I am contacting you because I am experiencing an error when using Pyspark using the “Create Local Big Data Environment” node in my personal PC environment.
After creating a Spark context with the “Create Local Big Data Environment” node, connecting to the Pyspark Script and configuring the Spark Session again, the following error occurs.
“C:\Users.eclipse\903338280_win32_win32_x86_64\plugins\org.knime.bigdata.spark.local_4.7.0.v202211082334\libs\pyspark.zip\pyspark\sql\context.py:125: FutureWarning: Deprecated in 3.0.0. Use SparkSession.builder.getOrCreate() instead.”
I see that SparkSession is deprecated, but I know that SparkSession is a higher version than Spark context. Also, I need to configure Session inside the script to use spark-related code, so it is essential to proceed, but I configure context with “Create Local Big Data Environment”, so I get a double configuration error?
Or is there a problem with the configuration of Create Local Big Data Environment in Local?
What steps should I take to resolve the above error? Your help will be greatly appreciated.
I am currently working on integrating with minIO within a Pyspark Script node.
The above error “Deprecated in 3.0.0. Use SparkSession.builder.getOrCreate() instead” was fixed by modifying the “org.knime.bigdata.spark.local_4.7.0.v” folder inside KNIME, but I got the following error.
Traceback (most recent call last):
File “C:\Users\JaeHwan\AppData\Local\Temp\pythonScript_87ffb01b_cd3f_4c05_bf09_a803072190c3585250129945783620.py”, line 79, in
df = spark.read.csv(‘s3a://my_bucket/test.csv’, header=True)
File “C:\Users\JaeHwan.eclipse\903338280_win32_win32_x86_64\plugins\org.knime.bigdata.spark.local_4.7.0.v202211082334\libs\pyspark.zip\pyspark\sql\readwriter.py”, line 410, in csv
File “C:\Users\JaeHwan.eclipse\903338280_win32_win32_x86_64\plugins\org.knime.bigdata.spark.local_4.7.0.v202211082334\libs\py4j-0.10.9.3-src.zip\py4j\java_gateway.py”, line 1321, in call
File “C:\Users\JaeHwan.eclipse\903338280_win32_win32_x86_64\plugins\org.knime.bigdata.spark.local_4.7.0.v202211082334\libs\pyspark.zip\pyspark\sql\utils.py”, line 111, in deco
File “C:\Users\JaeHwan.eclipse\903338280_win32_win32_x86_64\plugins\org.knime.bigdata.spark.local_4.7.0.v202211082334\libs\py4j-0.10.9.3-src.zip\py4j\protocol.py”, line 326, in get_return_value
py4j.protocol.Py4JJavaError: An error occurred while calling o56.csv.

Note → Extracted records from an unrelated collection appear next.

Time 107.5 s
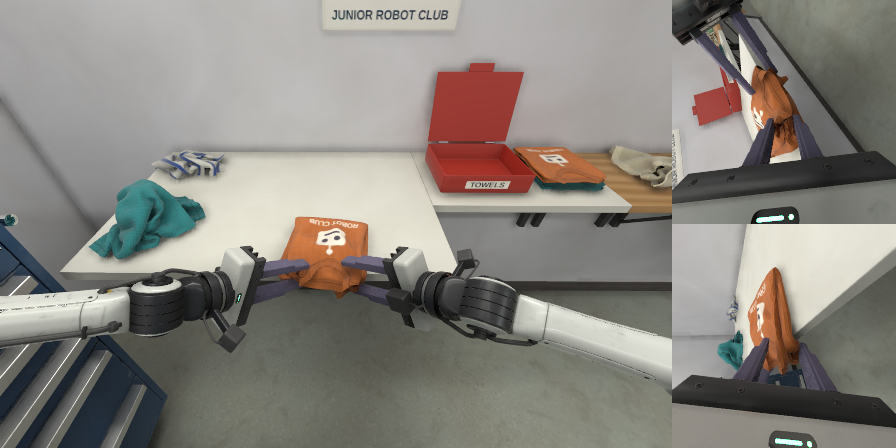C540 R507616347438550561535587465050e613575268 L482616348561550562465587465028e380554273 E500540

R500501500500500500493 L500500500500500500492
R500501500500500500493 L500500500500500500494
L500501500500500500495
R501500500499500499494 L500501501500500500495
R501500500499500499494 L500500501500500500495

: java.lang.NoSuchMethodError: com.amazonaws.services.s3.transfer.TransferManager.(Lcom/amazonaws/services/s3/AmazonS3;Ljava/util/concurrent/ThreadPoolExecutor;)V
Crucially, when I run the same code through the Pyspark module in the Jupyter notebook, it successfully connects to minIO, but when I import it into the Pyspark Script in KNIME, I still get the error.
In addition, you said that you can specify the Spark configuration in the Advanced tab of the Create Local Big Data Environment Node dialog box, but I set it as shown below.

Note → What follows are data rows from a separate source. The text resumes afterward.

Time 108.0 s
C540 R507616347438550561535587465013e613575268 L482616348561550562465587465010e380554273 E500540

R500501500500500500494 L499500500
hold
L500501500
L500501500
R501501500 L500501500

The Hadoop version, shipped with the Local Big Data Environment, is slightly outdated and not recommended to read things from S3. You might switch to a real Spark cluster, or use S3/CSV nodes from KNIME.
You said that it is not recommended to connect with S3 because the Hadoop version provided by ‘Create Local Big Data Environment’ is not the latest version, so I understand that there is no way to connect with S3 through ‘Create Local Big Data Environment’ at this time?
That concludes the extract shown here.